No designer thinks in one file type.
Every designer has a dozen tabs open. PEGS holds the whole project including images, video, 3D, PDFs, URLs, and text natively. No workarounds.
Open the tabs on any designer's laptop an hour into a project. There's a Figma file. A Pinterest board. A folder of reference photos. A PDF the client sent that has one useful page buried on page 34. A YouTube link to a commercial that nails the mood. A 3D render somebody on the team kicked over in Slack. A single Google Slides Doc with 15 different briefs in a row. A Dropbox link that expired.
That's the project. All of it. Not one of those things is optional, and not one of those things lives in the same place as the others.
So what does the designer do?
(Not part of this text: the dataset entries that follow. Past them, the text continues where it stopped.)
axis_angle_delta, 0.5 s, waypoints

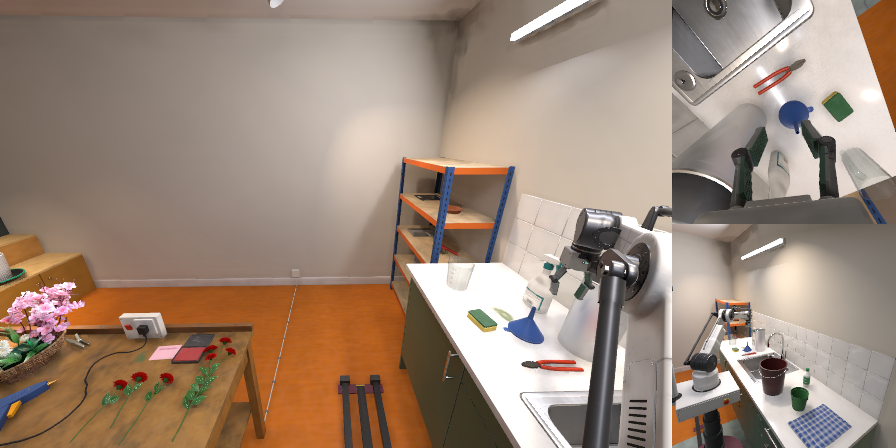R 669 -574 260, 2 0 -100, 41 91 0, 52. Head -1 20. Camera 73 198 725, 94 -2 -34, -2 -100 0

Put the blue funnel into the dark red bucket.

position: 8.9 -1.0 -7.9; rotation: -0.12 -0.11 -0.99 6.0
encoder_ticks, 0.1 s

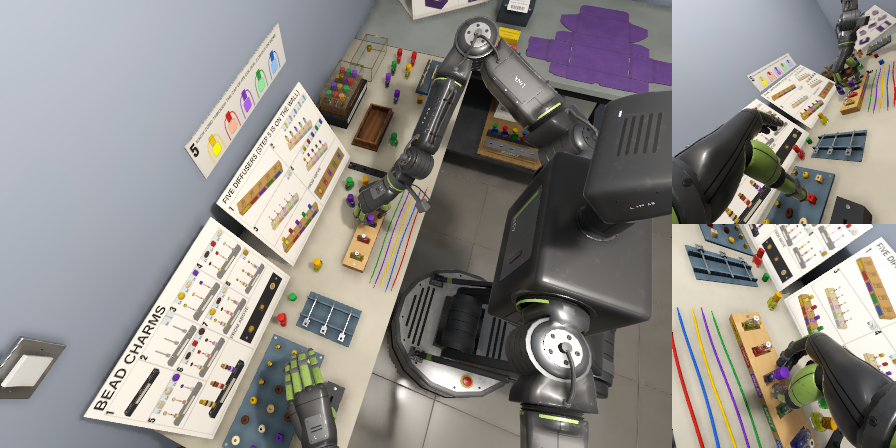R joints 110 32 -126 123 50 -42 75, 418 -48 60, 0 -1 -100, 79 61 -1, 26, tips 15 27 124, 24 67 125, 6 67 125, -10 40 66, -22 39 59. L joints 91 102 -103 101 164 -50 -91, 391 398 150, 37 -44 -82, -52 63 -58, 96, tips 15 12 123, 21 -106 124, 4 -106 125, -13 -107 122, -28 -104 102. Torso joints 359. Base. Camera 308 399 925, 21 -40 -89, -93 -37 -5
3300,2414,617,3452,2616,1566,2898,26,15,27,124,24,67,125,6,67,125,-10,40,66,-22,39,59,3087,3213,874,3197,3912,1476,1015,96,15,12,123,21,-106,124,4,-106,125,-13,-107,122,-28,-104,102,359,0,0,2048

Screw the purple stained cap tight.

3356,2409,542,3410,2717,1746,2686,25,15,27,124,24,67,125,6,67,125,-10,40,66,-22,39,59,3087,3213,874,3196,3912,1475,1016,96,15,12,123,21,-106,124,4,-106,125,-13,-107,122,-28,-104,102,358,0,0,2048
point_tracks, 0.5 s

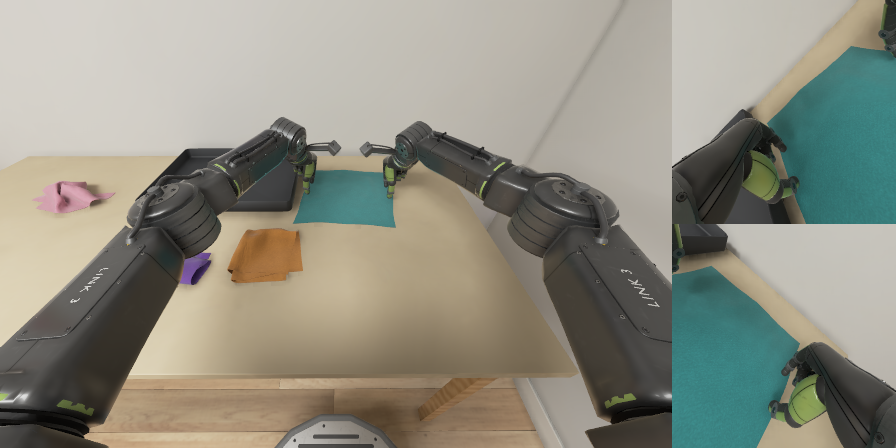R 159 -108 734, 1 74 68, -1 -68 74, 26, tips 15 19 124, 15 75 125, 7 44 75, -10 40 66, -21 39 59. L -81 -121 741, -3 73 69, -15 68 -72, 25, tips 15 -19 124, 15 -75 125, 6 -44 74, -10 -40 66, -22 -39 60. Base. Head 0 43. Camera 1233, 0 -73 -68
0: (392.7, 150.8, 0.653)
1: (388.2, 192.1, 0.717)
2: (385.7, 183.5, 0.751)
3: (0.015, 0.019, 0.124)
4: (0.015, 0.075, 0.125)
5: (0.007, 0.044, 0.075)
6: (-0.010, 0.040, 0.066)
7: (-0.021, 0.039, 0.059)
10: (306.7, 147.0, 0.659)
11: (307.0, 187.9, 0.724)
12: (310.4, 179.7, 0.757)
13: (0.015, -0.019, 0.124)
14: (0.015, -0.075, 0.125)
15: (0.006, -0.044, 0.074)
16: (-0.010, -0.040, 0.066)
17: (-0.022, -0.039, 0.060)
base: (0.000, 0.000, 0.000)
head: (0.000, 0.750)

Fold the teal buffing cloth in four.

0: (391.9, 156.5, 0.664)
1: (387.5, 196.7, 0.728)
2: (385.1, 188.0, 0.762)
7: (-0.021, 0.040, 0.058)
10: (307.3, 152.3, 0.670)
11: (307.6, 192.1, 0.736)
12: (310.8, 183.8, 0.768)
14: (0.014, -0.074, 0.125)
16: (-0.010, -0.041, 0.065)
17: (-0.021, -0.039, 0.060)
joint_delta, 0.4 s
They screenshot, export, drag stills out of videos. They flatten PDFs into JPGs. They paste links into a doc that nobody will open or a sticky note only they can access. They build a Frankenstein's-monster in whatever tool happens to be open, and they spend more time transcoding their assets into different formats than they spend thinking about the project itself.
We kept watching this happen to ourselves, to friends, to the teams we respect and the pattern got harder to ignore. Every tool on the market has picked a lane. Figma is for UI. Miro is for whiteboards. Frame.io is for video. Notion is for text. Each of them is excellent at the one thing. Each of them treats everything else like a second-rate asset.
But design doesn't work in lanes. A product pitch holds renders, reference photos, competitor screenshots, a video walkthrough, and a spec PDF and it holds them at the same time, because the argument only makes sense when they're next to each other. Treating all assets as a primary asset (why Google Drive is so useful) is the only way to embrace the chaotic workflow of creatives.
PEGS started from a simple tenant. The board had to hold whatever the project held. Images, video, 3D, PDFs, URLs, rich text all natively, in full fidelity, at full scale. Not as thumbnails. Not as embeds that break. Not as "preview only." As the actual thing.
Because the moment you make a designer transcode their inputs to fit your tool, you've already lost the thread. The screenshot of the video isn't the video. The flattened PDF isn't the PDF. The Pinterest link copied into a text box isn't the reference. Every translation step is a small lie, and design is a discipline where the small lies greatly impact the end result.
That's the bar. That's the product.
A designer doesn't think in one file type. Their tools shouldn't ask them to.